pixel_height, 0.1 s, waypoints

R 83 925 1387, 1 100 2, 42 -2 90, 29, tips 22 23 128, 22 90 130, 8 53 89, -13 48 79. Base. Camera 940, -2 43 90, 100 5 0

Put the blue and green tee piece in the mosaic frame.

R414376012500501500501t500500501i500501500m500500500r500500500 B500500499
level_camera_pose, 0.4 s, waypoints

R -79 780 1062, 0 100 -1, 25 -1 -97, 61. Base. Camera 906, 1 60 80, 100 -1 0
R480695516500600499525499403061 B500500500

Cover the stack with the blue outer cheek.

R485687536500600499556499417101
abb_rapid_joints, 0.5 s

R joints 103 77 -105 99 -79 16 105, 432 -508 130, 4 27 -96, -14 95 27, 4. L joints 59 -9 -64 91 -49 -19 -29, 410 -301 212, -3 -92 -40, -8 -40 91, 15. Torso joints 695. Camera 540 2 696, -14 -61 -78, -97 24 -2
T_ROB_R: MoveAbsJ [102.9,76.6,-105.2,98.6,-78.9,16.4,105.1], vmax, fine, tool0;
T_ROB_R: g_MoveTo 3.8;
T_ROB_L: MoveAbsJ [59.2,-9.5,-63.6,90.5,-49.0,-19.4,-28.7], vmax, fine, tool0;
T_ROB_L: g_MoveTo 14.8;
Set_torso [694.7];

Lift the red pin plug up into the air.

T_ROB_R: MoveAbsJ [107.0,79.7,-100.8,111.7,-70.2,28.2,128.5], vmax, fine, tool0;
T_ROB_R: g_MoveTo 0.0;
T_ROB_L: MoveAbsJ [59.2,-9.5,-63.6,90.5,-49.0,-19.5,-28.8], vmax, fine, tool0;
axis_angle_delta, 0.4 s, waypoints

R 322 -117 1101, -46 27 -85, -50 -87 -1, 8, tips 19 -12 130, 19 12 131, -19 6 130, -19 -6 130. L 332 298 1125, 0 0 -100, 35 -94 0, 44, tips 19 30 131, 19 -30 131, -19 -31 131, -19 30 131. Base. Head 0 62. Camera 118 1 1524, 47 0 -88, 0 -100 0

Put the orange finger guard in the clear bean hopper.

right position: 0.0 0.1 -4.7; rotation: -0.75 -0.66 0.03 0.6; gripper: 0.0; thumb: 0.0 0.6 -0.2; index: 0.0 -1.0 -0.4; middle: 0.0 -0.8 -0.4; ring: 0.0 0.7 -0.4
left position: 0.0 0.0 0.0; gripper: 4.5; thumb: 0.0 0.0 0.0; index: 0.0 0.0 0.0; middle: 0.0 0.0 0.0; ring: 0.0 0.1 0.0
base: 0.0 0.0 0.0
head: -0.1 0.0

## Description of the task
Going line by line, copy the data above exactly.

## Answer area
pixel_height, 0.1 s, waypoints

R 83 925 1387, 1 100 2, 42 -2 90, 29, tips 22 23 128, 22 90 130, 8 53 89, -13 48 79. Base. Camera 940, -2 43 90, 100 5 0

Put the blue and green tee piece in the mosaic frame.

R414376012500501500501t500500501i500501500m500500500r500500500 B500500499
level_camera_pose, 0.4 s, waypoints

R -79 780 1062, 0 100 -1, 25 -1 -97, 61. Base. Camera 906, 1 60 80, 100 -1 0
R480695516500600499525499403061 B500500500

Cover the stack with the blue outer cheek.

R485687536500600499556499417101
abb_rapid_joints, 0.5 s

R joints 103 77 -105 99 -79 16 105, 432 -508 130, 4 27 -96, -14 95 27, 4. L joints 59 -9 -64 91 -49 -19 -29, 410 -301 212, -3 -92 -40, -8 -40 91, 15. Torso joints 695. Camera 540 2 696, -14 -61 -78, -97 24 -2
T_ROB_R: MoveAbsJ [102.9,76.6,-105.2,98.6,-78.9,16.4,105.1], vmax, fine, tool0;
T_ROB_R: g_MoveTo 3.8;
T_ROB_L: MoveAbsJ [59.2,-9.5,-63.6,90.5,-49.0,-19.4,-28.7], vmax, fine, tool0;
T_ROB_L: g_MoveTo 14.8;
Set_torso [694.7];

Lift the red pin plug up into the air.

T_ROB_R: MoveAbsJ [107.0,79.7,-100.8,111.7,-70.2,28.2,128.5], vmax, fine, tool0;
T_ROB_R: g_MoveTo 0.0;
T_ROB_L: MoveAbsJ [59.2,-9.5,-63.6,90.5,-49.0,-19.5,-28.8], vmax, fine, tool0;
axis_angle_delta, 0.4 s, waypoints

R 322 -117 1101, -46 27 -85, -50 -87 -1, 8, tips 19 -12 130, 19 12 131, -19 6 130, -19 -6 130. L 332 298 1125, 0 0 -100, 35 -94 0, 44, tips 19 30 131, 19 -30 131, -19 -31 131, -19 30 131. Base. Head 0 62. Camera 118 1 1524, 47 0 -88, 0 -100 0

Put the orange finger guard in the clear bean hopper.

right position: 0.0 0.1 -4.7; rotation: -0.75 -0.66 0.03 0.6; gripper: 0.0; thumb: 0.0 0.6 -0.2; index: 0.0 -1.0 -0.4; middle: 0.0 -0.8 -0.4; ring: 0.0 0.7 -0.4
left position: 0.0 0.0 0.0; gripper: 4.5; thumb: 0.0 0.0 0.0; index: 0.0 0.0 0.0; middle: 0.0 0.0 0.0; ring: 0.0 0.1 0.0
base: 0.0 0.0 0.0
head: -0.1 0.0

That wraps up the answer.